DSER and PIECE achieve best sparsity (largest % of explanations changing only 1 feature).
No single method dominates across all metrics; method selection should be guided by context-specific desiderata.
In RL, SGRL-Advance and SGRL-Rewind dominate in validity, temporal parsimony, and diversity compared to supervised baselines (Gajcin et al., 2024).
In reject-option XAI, DSER reliably produces diverse, sparse, and high-fidelity semifactual sets (Artelt et al., 2022).
Image-domain methods (e.g., PIECE) preserve on-manifold plausibility while making maximally large input changes with class invariance, as validated by multiple plausibility proxies (Kenny et al., 2020).

6. Applications and Domain-specific Extensions

Formal Argumentation

In abstract argumentation frameworks, semifactual explanation computation is cast as finding maximal-distance labelings with outcome preservation constraints for a goal argument. Answer-set programming with weak constraints provides an operational encoding (Alfano et al., 2024).

Reinforcement Learning

Semi-factuals in RL operate over entire trajectories or policy decisions. Backward and forward search algorithms (SGRL-Rewind/Advance) generate temporally-aware “even-if” scenarios while optimizing over reachability, policy fidelity, diversity, and exceptionality (Gajcin et al., 2024).

Reject Option Systems

For rejection-aware classifiers, semifactuals articulate why an input remains rejected even under alternative (but plausible and non-trivial) configurations, aiding in user recourse and model trust (Artelt et al., 2022).

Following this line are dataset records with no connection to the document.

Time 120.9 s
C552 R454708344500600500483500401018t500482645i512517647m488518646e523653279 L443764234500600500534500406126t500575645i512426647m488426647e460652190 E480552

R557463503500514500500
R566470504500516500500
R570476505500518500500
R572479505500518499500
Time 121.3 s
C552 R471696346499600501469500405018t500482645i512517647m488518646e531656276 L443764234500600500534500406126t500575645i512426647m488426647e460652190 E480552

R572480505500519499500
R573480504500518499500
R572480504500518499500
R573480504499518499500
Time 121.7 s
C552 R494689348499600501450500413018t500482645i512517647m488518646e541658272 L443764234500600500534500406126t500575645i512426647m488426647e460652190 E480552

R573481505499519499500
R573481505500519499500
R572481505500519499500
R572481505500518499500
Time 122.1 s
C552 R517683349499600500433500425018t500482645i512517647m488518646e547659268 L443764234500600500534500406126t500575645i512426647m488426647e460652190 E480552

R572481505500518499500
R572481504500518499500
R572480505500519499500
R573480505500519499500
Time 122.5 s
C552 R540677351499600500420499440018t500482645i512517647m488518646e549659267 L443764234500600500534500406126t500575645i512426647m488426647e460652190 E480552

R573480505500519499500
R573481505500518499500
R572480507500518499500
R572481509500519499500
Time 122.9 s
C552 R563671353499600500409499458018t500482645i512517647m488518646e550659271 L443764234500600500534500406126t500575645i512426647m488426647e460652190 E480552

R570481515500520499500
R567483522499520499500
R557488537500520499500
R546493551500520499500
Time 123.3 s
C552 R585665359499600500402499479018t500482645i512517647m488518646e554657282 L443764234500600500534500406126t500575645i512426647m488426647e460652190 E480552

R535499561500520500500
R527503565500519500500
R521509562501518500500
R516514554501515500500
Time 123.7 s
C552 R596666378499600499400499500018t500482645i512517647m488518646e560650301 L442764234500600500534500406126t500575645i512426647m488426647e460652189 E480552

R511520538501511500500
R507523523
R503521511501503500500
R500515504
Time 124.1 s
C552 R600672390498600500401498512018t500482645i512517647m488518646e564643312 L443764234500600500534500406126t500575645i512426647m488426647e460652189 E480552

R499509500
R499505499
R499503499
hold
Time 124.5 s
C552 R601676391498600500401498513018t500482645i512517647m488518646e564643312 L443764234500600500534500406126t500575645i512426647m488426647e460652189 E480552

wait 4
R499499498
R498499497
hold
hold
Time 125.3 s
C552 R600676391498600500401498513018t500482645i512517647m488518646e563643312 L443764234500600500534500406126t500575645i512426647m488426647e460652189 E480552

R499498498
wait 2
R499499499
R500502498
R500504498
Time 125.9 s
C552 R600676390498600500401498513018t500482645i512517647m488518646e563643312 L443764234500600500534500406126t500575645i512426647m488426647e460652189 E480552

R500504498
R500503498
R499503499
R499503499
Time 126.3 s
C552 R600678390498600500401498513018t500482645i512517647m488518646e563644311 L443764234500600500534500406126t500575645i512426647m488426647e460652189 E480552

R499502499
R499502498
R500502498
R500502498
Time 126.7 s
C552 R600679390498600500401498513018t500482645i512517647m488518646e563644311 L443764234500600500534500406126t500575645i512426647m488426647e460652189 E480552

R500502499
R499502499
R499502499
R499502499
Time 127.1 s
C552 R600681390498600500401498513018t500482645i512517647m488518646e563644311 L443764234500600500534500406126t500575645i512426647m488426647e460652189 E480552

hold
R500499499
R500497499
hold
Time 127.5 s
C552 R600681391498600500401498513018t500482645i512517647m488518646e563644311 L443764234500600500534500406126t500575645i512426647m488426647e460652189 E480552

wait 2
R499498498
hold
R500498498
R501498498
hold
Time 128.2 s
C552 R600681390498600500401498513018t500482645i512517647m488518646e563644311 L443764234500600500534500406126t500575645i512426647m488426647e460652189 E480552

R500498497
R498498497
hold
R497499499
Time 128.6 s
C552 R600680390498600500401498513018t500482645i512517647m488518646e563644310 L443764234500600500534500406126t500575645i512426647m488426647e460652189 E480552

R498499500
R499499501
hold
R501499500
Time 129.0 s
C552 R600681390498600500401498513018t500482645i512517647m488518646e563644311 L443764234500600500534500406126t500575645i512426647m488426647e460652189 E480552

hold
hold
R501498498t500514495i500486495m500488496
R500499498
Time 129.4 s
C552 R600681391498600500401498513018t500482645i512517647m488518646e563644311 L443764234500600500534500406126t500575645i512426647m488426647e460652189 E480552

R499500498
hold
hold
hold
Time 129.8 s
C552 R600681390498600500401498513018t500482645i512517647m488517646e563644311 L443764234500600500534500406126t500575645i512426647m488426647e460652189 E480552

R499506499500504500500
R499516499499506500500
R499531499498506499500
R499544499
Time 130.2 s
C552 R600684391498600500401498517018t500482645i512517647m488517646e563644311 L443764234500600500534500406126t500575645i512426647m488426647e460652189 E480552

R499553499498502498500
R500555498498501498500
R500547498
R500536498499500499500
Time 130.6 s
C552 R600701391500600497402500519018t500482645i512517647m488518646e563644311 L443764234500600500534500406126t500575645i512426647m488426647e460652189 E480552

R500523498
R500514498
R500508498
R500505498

Interpretable Regional Descriptors

Hyperbox-based local descriptors collect all possible inputs within a region such that model prediction remains unchanged, resulting in succinct semi-factual regions. Optimization is posed as finding maximal axis-aligned boxes of high coverage and perfect local precision (Dandl et al., 2023).

7. Recommendations, Limitations, and Future Directions

Consensus recommendations include (Aryal et al., 2023, Aryal et al., 2024):

Use MDN and Local-Region as strong baselines; generative methods for high-dimensional or tight plausibility constraints.
Extend benchmarking to images and time-series using latent features.
Develop formal, possibly user-study-based metrics of convincingness and causal-role shifts post-semi-factual exposure.
Incorporate ethical safeguards, including proxy auditing and robustness checks, before deployment.
Advance the field by seeking parameterized or hybrid algorithms that combine plausibility, diversity, and robustness.

Limitations identified:

Most published empirical studies focus on tabular data; clear needs exist for real-world validation on images, text, or RL agents.
Human-subject studies on the psychological impact and practical utility of semi-factuals remain limited or methodologically flawed.
Complexity barriers preclude exact methods for many model families—tractable, approximate, or FPT methods are a central open problem (Artelt et al., 14 Jan 2026).

A public repository of code, data splits, and benchmarks is maintained to foster reproducibility and method development (Aryal et al., 2023). Future research is directed toward hybridization of approaches, principled diversity/plausibility trade-offs, controlled interventions for causal-reasoning assessment, and regulatory implications for XAI transparency.